Let’s do a little memory and remember that players have always used intimidation tactics towards opponents. This is how we have come to see so many stomps that the protagonists call ‘fortuitous’.
There was a time when ‘tackling’ from behind touching the ball was common but at the same time, due to the effect of movement, hitting with the other leg to the ankles of the opposing player. Those actions did not seem red to us but Many players were left off the pitch. The problem was detected and the sanction began to change from yellow to red for these actions in which, I repeat, the ball was touched first. Today we can say that are eradicated.
Later the fashion of the elbows arrived. There were seasons with more than ten serious cheekbone injuries. The player always said that he jumped like this for protection and that he didn’t want to do damage. Then it was decided that this type of jumping action with arm movement to the contrary was very dangerous and we began to expel. Miracle: these harmful actions stopped being seen. Some are still produced today, but they are almost eradicated.
Now in our football we meet the fashion of stomping, masked in a ball dispute that many times is not such. Let’s go to the beginning of the spirit of the game. Playing soccer does not imply the deliberate action of stepping on an opponent with the excuse of playing the ball. Stepping on an opponent is more serious than tackling. The player must know how to measure when he puts his foot in when disputing the ball and be aware of the risk it poses to the opponent, just as it is to his team if he plays the ball with his hand in his area.
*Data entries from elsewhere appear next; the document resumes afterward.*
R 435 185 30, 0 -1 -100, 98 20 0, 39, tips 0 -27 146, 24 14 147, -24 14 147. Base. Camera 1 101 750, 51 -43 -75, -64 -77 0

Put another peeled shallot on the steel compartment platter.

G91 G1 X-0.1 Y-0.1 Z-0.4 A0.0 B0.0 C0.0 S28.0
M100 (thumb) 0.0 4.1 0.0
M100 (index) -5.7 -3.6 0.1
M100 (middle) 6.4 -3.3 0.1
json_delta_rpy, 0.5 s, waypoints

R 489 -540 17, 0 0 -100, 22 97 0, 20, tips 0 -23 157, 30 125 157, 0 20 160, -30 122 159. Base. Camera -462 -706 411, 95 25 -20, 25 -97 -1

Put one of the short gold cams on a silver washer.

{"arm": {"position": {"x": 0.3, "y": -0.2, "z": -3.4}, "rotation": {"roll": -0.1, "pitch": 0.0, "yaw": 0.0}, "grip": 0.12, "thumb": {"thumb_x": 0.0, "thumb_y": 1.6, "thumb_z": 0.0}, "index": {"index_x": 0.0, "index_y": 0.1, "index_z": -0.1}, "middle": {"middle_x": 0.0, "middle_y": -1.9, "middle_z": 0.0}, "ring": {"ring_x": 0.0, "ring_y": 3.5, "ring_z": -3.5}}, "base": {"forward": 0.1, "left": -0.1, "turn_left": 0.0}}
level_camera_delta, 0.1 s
Here I see a big problem. From the technical arbitration committees They speak of red if the action occurs above the ankle. If the stomp occurs below, they advocate a simple yellow. And why do I say that it is a problem? Easy. The IFAB, which is the one that legislates, does not speak at any time of height or intention or other things. Instead, the one who dictates how to apply that rule gives a lot of parameters that take decision power away from the referee. Thus, they try to equate many actions when the rule is much simpler than all that.
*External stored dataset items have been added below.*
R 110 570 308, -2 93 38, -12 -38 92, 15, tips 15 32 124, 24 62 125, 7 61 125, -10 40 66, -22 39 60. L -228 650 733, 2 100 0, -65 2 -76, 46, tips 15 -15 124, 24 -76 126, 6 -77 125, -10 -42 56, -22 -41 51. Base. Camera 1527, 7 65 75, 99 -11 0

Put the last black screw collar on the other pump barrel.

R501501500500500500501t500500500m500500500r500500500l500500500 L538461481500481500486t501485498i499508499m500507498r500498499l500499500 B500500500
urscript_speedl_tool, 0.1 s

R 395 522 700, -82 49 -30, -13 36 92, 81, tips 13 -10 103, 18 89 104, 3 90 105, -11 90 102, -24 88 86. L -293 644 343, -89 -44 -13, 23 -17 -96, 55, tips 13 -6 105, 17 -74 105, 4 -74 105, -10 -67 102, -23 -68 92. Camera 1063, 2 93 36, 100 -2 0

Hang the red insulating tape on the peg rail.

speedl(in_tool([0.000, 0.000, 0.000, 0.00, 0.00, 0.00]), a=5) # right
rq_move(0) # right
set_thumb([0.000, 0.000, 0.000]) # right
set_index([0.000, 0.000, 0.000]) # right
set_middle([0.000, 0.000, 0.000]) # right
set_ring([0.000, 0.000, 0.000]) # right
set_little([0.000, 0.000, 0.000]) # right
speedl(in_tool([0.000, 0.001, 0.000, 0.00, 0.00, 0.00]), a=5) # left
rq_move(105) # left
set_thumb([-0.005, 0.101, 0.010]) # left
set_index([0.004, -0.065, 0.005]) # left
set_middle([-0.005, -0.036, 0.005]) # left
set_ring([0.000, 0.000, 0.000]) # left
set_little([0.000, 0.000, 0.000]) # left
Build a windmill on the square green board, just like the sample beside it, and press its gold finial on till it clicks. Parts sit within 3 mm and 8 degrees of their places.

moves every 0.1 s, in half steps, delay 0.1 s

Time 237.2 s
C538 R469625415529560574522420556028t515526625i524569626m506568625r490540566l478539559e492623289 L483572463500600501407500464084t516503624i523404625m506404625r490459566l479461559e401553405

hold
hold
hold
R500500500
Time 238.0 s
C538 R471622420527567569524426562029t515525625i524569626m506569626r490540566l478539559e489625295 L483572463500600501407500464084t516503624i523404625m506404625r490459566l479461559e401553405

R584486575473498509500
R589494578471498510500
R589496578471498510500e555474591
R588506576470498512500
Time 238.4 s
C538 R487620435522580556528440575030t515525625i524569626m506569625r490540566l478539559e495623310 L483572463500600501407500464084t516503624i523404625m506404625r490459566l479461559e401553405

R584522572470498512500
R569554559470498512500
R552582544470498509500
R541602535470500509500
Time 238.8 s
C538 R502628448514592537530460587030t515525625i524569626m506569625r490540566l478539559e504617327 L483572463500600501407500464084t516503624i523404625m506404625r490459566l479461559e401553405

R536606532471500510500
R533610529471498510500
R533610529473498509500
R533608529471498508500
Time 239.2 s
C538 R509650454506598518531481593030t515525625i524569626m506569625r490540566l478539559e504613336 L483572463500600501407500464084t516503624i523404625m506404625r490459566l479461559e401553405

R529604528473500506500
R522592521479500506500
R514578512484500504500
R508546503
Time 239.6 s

It is understood that the use of excessive force occurs in that action in which the player exceeds in force and impetuosity used or endangers the physical integrity of the adversary. In that case, the offender must be expelled.
And now I quote this summer’s circular, prepared by the CTA and not by the IFAB, which is the one that legislates. In the evaluation of this type of plays, the referee must assess:
–The area of the body with which the player makes the tackle: heels, instep, leg…
–The area of the body in which it is impacted: foot, ankle, Achilles tendon, leg, body, head…
–Intensity, speed, force and risk of injury.
As you can see, the rule itself is easy and not complicated at all. Then we want to give it an interpretation and we fill it with concepts that make it the referee is increasingly an administrative and stay away from the common sense of football.
Let’s give the referee his personality again, let’s stop trying to make Olympic marks with them and, above all, let’s not make laboratory collegiates. And here I quote Criss Jami: “The role of genius is not to complicate the simple, but to simplify the complicated.”